Cow Meetings

There are two barns on a one-dimensional number line located at points \(0\) and \(L\) (with \(1 \le L \le 10^9\)). There are \(N\) cows (\(1 \le N \le 5 \times 10^4\)), each at a distinct position \(x_i\) and having a weight between \(1\) and \(10^3\). Each cow \(i\) moves at a speed of one unit per second, with its initial direction given by \(d_i\) (either \(1\) for the positive direction or \(-1\) for the negative direction). Both cows and barns are considered points.

The cows follow these rules:

• If cow \(i\) reaches a barn (i.e. position \(0\) or \(L\)), it stops moving.
• If two cows \(i\) and \(j\) meet at a point that is not a barn, they immediately exchange velocities. (Note: Because cows exchange speeds when meeting, it can be shown that their motion is equivalent to them passing through each other without changing speeds, though their identities are exchanged.)

Let \(T\) be the earliest time such that the sum of the weights of the cows which have stopped (i.e. reached a barn) is at least half of the total weight of all cows.
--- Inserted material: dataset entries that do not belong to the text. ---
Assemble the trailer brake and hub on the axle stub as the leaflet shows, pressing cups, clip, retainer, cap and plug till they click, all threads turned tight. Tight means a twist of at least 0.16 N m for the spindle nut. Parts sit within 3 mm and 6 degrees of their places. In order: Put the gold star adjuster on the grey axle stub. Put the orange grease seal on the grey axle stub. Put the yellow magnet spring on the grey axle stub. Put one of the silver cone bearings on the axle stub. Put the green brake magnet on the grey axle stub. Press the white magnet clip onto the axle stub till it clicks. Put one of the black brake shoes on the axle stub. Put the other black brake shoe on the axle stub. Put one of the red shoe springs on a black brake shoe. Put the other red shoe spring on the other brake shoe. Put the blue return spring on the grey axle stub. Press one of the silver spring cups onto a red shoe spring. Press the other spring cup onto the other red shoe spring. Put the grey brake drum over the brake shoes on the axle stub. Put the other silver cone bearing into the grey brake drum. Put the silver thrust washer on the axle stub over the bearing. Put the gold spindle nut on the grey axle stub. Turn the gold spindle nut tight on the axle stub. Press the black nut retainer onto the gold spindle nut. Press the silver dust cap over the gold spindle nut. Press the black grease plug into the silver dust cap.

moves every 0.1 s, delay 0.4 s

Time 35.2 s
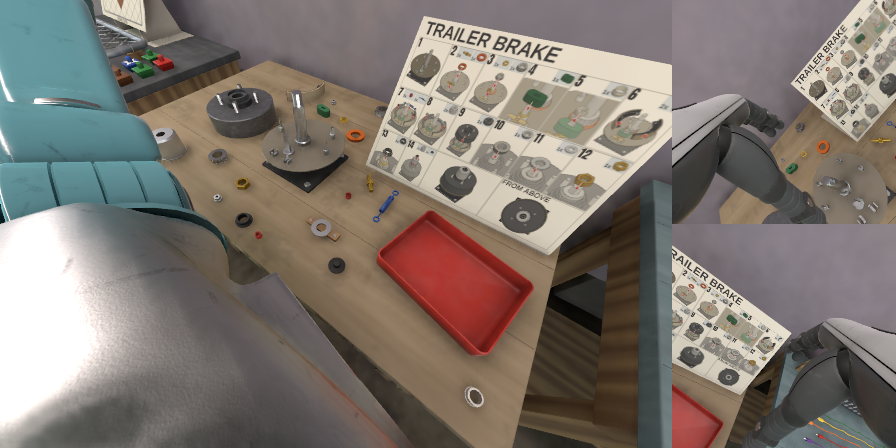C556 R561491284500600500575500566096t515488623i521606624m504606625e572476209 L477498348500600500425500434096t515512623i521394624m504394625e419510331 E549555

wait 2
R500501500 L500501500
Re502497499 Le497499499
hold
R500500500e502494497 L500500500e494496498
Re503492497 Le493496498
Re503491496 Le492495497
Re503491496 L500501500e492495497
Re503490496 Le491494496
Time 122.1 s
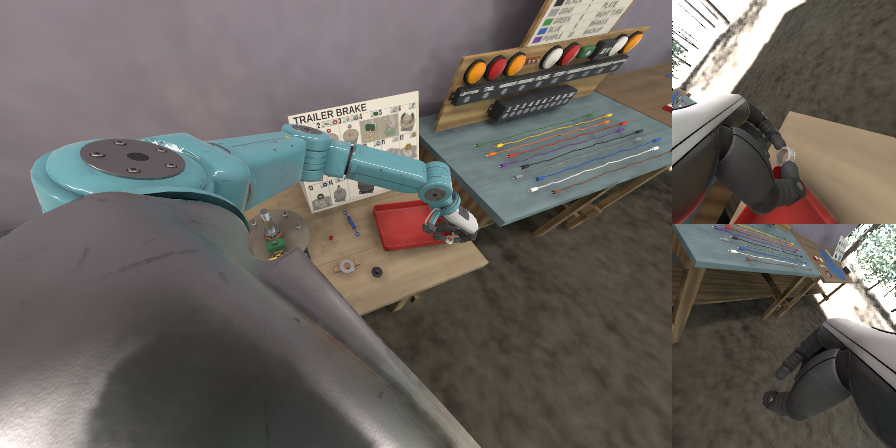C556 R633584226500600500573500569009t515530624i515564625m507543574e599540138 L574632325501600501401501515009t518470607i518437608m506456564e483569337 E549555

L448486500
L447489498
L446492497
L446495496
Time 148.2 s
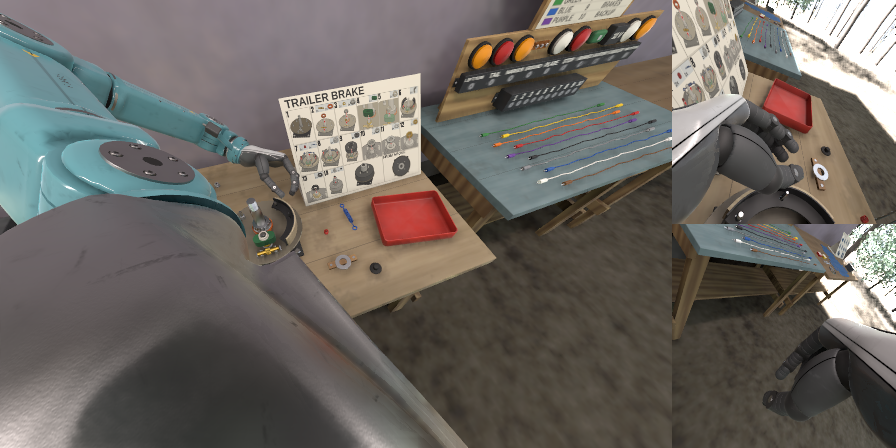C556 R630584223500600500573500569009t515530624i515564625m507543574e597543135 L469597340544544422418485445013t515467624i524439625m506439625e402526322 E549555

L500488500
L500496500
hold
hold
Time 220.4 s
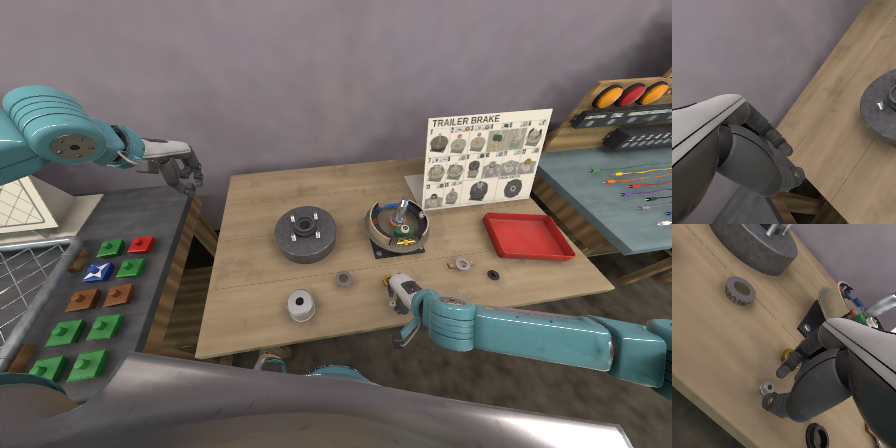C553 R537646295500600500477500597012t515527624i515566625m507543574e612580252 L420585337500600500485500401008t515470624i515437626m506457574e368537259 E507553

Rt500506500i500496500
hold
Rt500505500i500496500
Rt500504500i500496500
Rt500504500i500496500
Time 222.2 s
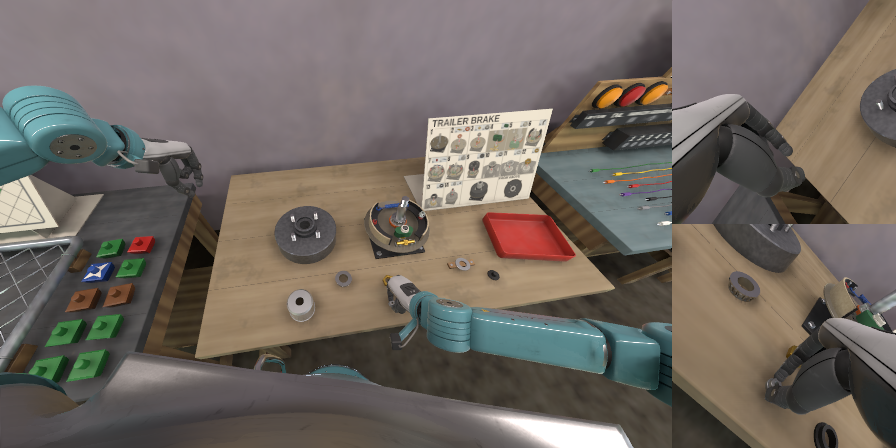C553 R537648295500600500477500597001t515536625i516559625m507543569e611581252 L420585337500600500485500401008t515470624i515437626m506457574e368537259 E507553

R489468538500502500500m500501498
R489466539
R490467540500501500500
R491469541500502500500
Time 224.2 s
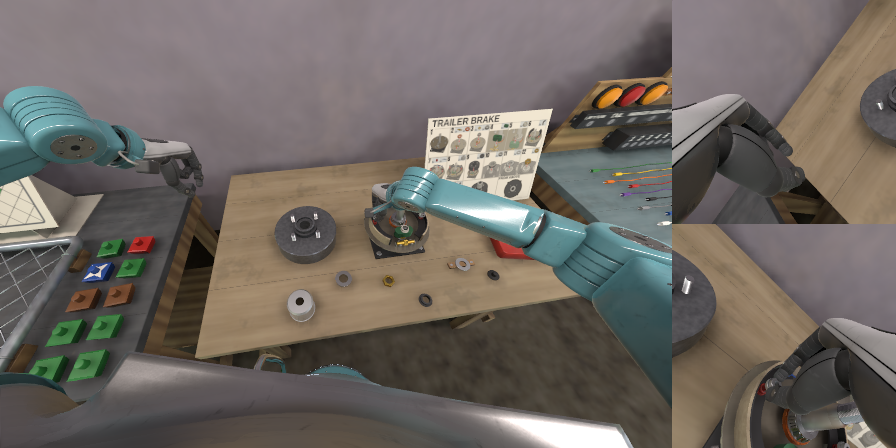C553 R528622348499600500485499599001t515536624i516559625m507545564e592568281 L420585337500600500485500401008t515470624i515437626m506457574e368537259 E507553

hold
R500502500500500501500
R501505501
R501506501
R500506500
In other words, if \(W_{total}\) is the total weight, then \(T\) is the minimum time at which the stopped cows have total weight \(\geq \lceil W_{total}/2 \rceil\).
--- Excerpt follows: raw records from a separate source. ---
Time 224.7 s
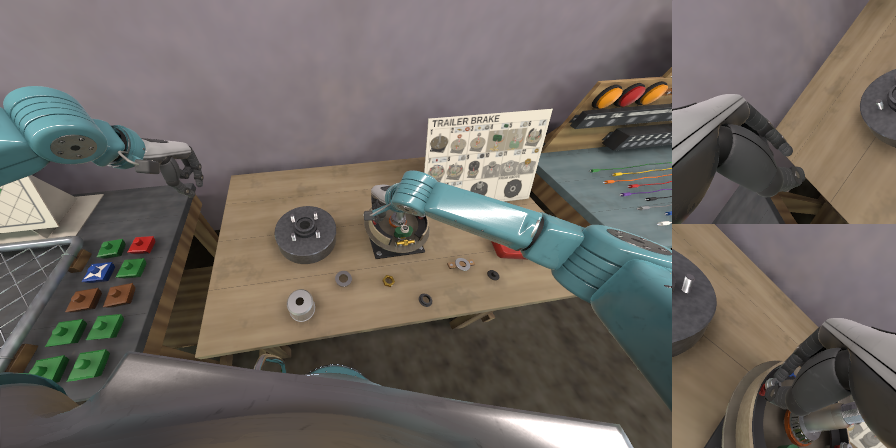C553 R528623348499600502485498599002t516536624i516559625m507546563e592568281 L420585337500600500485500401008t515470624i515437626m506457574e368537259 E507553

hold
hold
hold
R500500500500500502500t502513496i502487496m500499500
Your task is to determine the total number of meetings (collisions) between pairs of cows that occur during the time interval \([0, T]\), inclusive.

Hint: Due to the exchange of velocities upon meeting, the cows' motion is equivalent to them continuing along their initial path (``ghost'' cows). A pair of cows, one moving right and the other moving left, will meet at time \(\frac{x_j - x_i}{2}\) if they start at positions \(x_i < x_j\). Count such pairs with \(\frac{x_j - x_i}{2} \le T\). Also, note that the identity of the cows that reach the barns (and hence the time \(T\)) can be determined by ordering the cows by position and simulating barn exits from the two ends. For a cow with ghost exit, the exit time is:

• If moving left: \(x_i\).
• If moving right: \(L - x_i\).

One can simulate exit events by processing cows in increasing order (for the left barn) and in decreasing order (for the right barn) until the cumulative weight of cows that have exited reaches at least \(\lceil W_{total}/2 \rceil\). Let \(T\) be the exit time of the last cow that makes the cumulative weight reach this threshold.

inputFormat

The first line contains two integers \(N\) and \(L\): the number of cows and the position of the right barn. The next \(N\) lines each contain three integers \(x_i\), \(w_i\) and \(d_i\), representing the initial position, weight, and direction of the cow. It is guaranteed that the \(x_i\)'s are distinct and \(d_i\) is either \(1\) (moving right) or \(-1\) (moving left).

outputFormat

Output a single integer — the total number of meetings between cows that occur during the time interval \([0, T]\), inclusive.

sample

3 5
1 1 1
2 2 -1
3 1 -1

2